Coconut breaded shrimp with orange jam – detailed cooking recipe. Share with friends: Time: 20 minutes Difficulty: easy Servings: 4 – 6 In the recipes volumetric containers are used in volume: 1 cup (tbsp.) – 240 ml. 3/4 cups (st.) – 180 ml. 1/2 cup (tbsp.) – 120 ml. 1/3 cup (Art.) – 80 ml. 1/4 cup (st.) – 60 ml. 1 tablespoon (tbsp) – 15 ml. 1 teaspoon (tsp) – 5 ml.
Ingredients for the recipe:
Shrimp
- 24 peeled and chopped large shrimp
- 2 tbsp. sweet coconut flakes
- 2 tbsp. breadcrumbs
- Salt and ground black pepper
- 2 tbsp. wheat flour
- 4 beaten eggs of category CO
- Cooking oil
Dipping dip sauce
- 1/2 tbsp. orange jam
- 1-2 tbsp. l roma
Recipes with similar ingredients: shrimp, coconut, breadcrumbs, flour, eggs, orange jam, rum
Recipe preparation:
- Combine coconut and breadcrumbs in a large bowl. crackers, salt and pepper. Arrange the flour, eggs and breading mixture in three separate bowls. Roll shrimp in flour and shake off excess. Then moisten well in the egg and wipe on the edge of the bowl so that a little remove excess. Finally, carefully brew the shrimp in coconut mixture.
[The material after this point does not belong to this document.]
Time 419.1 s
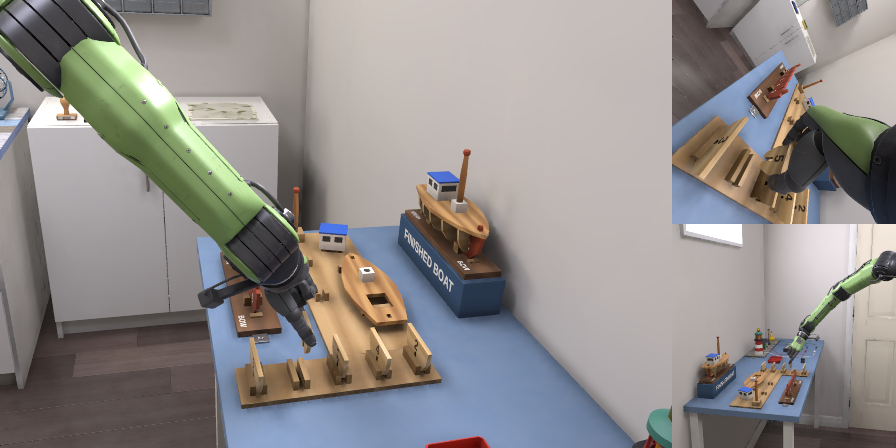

- Put the shrimp so that they do not touch each other, on a baking sheet or plate covered with parchment. In a large roasting pan heat the oil by pouring it a few cm to 180 ° C. In batches fry the shrimp until golden brown and cooked, about 3-4 minutes to the party. Be careful not to spread too many shrimp in butter at once. Put on paper towel to absorb excess fat. Dipping dip sauce: In a small saucepan over low heat, heat the jam. Spread rum to the desired consistency.